Clinical Trial Finder

Inclusion Criteria:

• - Males and females age ≥ 18 years Enrollment of patients ≥ 70 years of age may be allowed at principal investigator discretion.

• - Eastern Cooperative Oncology Group (ECOG) performance status 0 - 1.

• - At least one measurable target lesion, as defined by Response Evaluation Criteria in Solid Tumors (RECIST) version (v) 1.1.

• - Lesions in previously irradiated areas (or other local therapy) should not be selected as target lesions, unless treatment was ≥ 3 months prior to Screening, and there has been demonstrated disease progression in that lesion.

• - Women of childbearing potential must have a negative serum pregnancy test 48 hours prior to initiating treatment.

• - Patients with unresectable or metastatic melanoma (stage IIIc or stage IV) - Patients must have progressed following 1-3 prior systemic therapy including a programmed cell death protein-1 (PD-1) blocking antibody; and if proto-oncogene B-Raf (BRAF) V600 mutation positive, a BRAF inhibitor or BRAF inhibitor in combination mitogen-activated extracellular signal-regulated kinase (MEK) inhibitor.

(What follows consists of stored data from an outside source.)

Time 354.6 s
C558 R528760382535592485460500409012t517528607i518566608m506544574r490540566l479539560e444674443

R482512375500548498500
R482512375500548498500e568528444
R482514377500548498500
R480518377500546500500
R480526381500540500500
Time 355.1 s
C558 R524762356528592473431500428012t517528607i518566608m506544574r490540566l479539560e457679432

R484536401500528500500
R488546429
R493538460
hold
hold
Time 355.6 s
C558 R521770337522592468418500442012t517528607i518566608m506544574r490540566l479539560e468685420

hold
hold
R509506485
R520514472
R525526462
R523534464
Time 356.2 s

• - At least one resectable lesion (or aggregate of lesions resected) of a minimum 1.5 cm in diameter post-resection to generate TIL; surgical removal with minimal morbidity (defined as any procedure for which expected hospitalization is ≤ 3 days) - Adequate hematologic and organ function.

• - Patients must have recovered from all prior therapy-related adverse events (AEs) to ≤ grade 1 (per Common Terminology Criteria for Adverse Events [CTCAE] version [v] 5.0), except for alopecia or vitiligo, prior to enrollment (tumor resection) - Patients with documented ≥ grade 2 diarrhea or colitis because of previous treatment with immune checkpoint inhibitor(s) must have been asymptomatic for at least 6 months and/or had a normal colonoscopy post-immune checkpoint inhibitor treatment, by visual assessment, prior to tumor resection.

• - Patients with immunotherapy-related endocrinopathies stable for at least 6 weeks (eg, hypothyroidism), and controlled with hormonal replacement (non-corticosteroids), are allowed.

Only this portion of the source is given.